3-1-18 'Oldest tattoo' found on 5,000-year-old Egyptian mummies
Researchers have discovered the oldest figurative tattoos in the world on two 5,000-year-old mummies from Egypt. The illustrations are of a wild bull and a Barbary sheep on the upper-arm of a male mummy, and S-shaped motifs on the upper-arm and shoulder of a female. The discovery pushes back evidence for the practice in Africa by 1,000 years. Details of the tattoos have been published in the Journal of Archaeological Science. Daniel Antoine, one of the lead authors of the research paper and the British Museum's Curator of Physical Anthropology, said that the discovery had "transformed" our understanding of how people lived in this era. "Only now are we gaining new insights into the lives of these remarkably preserved individuals.

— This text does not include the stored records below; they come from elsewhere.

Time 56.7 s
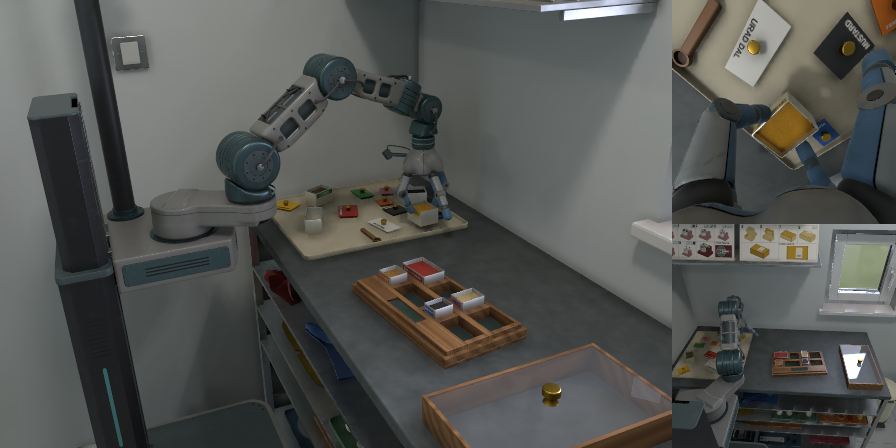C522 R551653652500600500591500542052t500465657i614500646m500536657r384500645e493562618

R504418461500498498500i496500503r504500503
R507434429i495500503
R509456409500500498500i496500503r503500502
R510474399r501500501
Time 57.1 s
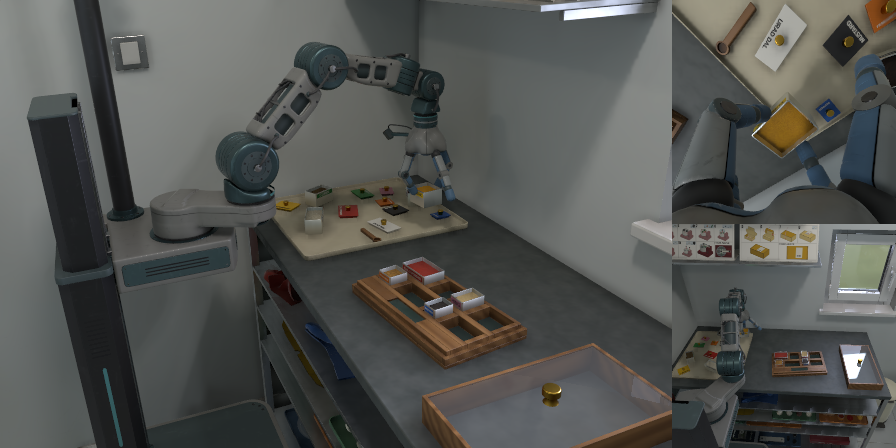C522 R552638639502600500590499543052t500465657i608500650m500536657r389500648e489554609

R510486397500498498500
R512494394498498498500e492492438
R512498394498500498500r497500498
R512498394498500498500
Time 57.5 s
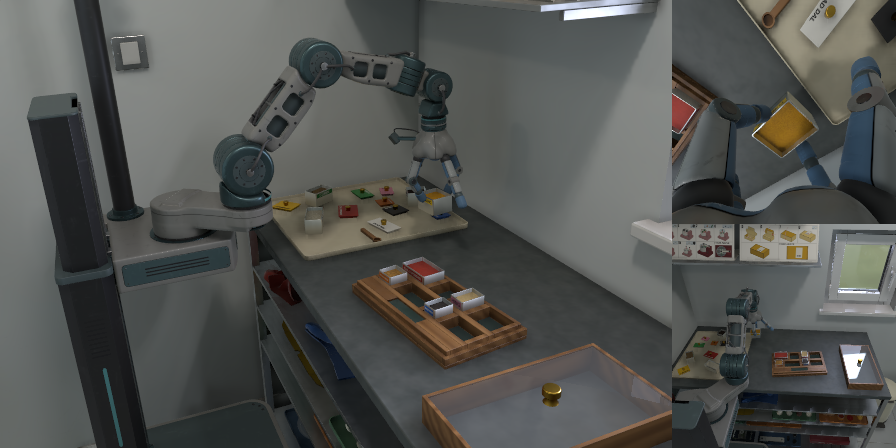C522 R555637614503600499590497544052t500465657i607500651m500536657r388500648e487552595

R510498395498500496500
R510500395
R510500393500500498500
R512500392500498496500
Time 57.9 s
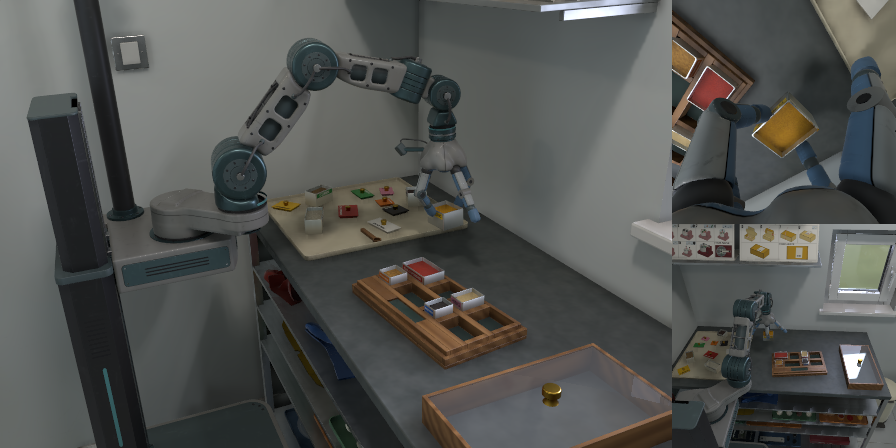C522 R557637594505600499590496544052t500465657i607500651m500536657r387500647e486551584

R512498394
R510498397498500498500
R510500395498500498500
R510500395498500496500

Incredibly, at over 5,000 years of age, they push back the evidence for tattooing in Africa by a millennium," he told BBC News. The male mummy was found about 100 years ago. Previous CT scans showed that he was between 18 and 21 years old when he died from a stab wound to the back. Dark smudges on his arm were thought to be unimportant until infrared scans revealed that they were tattoos of two slightly overlapping horned animals. One is interpreted to be a wild bull with a long tail and elaborate horns; the other appears to be a Barbary sheep with curving horns and a humped shoulder.